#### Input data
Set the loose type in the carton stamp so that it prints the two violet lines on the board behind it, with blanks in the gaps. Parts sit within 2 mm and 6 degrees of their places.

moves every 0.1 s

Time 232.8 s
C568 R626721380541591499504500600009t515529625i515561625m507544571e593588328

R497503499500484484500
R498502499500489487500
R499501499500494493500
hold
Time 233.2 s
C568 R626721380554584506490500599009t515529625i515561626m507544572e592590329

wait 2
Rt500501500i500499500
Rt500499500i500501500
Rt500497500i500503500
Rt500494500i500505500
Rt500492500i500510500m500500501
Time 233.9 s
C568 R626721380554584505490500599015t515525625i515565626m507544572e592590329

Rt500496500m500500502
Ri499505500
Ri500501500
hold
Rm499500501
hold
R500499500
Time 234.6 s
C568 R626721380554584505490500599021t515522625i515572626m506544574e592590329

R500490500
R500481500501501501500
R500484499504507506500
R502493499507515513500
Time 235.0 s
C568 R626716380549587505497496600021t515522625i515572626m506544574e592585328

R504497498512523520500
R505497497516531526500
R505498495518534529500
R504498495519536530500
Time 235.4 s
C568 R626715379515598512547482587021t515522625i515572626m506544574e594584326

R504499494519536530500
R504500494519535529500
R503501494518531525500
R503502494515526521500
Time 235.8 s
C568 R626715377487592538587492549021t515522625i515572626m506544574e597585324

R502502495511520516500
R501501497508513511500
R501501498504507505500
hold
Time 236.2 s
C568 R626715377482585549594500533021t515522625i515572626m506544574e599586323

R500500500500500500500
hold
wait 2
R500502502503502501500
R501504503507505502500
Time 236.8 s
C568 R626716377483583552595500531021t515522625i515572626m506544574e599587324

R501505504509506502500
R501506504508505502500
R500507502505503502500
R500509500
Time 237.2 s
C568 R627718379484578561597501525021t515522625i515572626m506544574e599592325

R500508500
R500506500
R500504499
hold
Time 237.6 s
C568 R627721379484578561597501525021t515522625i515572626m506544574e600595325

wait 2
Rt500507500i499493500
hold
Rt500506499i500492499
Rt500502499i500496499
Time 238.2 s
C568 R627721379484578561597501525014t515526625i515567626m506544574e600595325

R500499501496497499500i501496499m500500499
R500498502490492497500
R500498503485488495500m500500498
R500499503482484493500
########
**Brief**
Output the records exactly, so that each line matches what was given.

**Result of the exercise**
Set the loose type in the carton stamp so that it prints the two violet lines on the board behind it, with blanks in the gaps. Parts sit within 2 mm and 6 degrees of their places.

moves every 0.1 s

Time 232.8 s
C568 R626721380541591499504500600009t515529625i515561625m507544571e593588328

R497503499500484484500
R498502499500489487500
R499501499500494493500
hold
Time 233.2 s
C568 R626721380554584506490500599009t515529625i515561626m507544572e592590329

wait 2
Rt500501500i500499500
Rt500499500i500501500
Rt500497500i500503500
Rt500494500i500505500
Rt500492500i500510500m500500501
Time 233.9 s
C568 R626721380554584505490500599015t515525625i515565626m507544572e592590329

Rt500496500m500500502
Ri499505500
Ri500501500
hold
Rm499500501
hold
R500499500
Time 234.6 s
C568 R626721380554584505490500599021t515522625i515572626m506544574e592590329

R500490500
R500481500501501501500
R500484499504507506500
R502493499507515513500
Time 235.0 s
C568 R626716380549587505497496600021t515522625i515572626m506544574e592585328

R504497498512523520500
R505497497516531526500
R505498495518534529500
R504498495519536530500
Time 235.4 s
C568 R626715379515598512547482587021t515522625i515572626m506544574e594584326

R504499494519536530500
R504500494519535529500
R503501494518531525500
R503502494515526521500
Time 235.8 s
C568 R626715377487592538587492549021t515522625i515572626m506544574e597585324

R502502495511520516500
R501501497508513511500
R501501498504507505500
hold
Time 236.2 s
C568 R626715377482585549594500533021t515522625i515572626m506544574e599586323

R500500500500500500500
hold
wait 2
R500502502503502501500
R501504503507505502500
Time 236.8 s
C568 R626716377483583552595500531021t515522625i515572626m506544574e599587324

R501505504509506502500
R501506504508505502500
R500507502505503502500
R500509500
Time 237.2 s
C568 R627718379484578561597501525021t515522625i515572626m506544574e599592325

R500508500
R500506500
R500504499
hold
Time 237.6 s
C568 R627721379484578561597501525021t515522625i515572626m506544574e600595325

wait 2
Rt500507500i499493500
hold
Rt500506499i500492499
Rt500502499i500496499
Time 238.2 s
C568 R627721379484578561597501525014t515526625i515567626m506544574e600595325

R500499501496497499500i501496499m500500499
R500498502490492497500
R500498503485488495500m500500498
R500499503482484493500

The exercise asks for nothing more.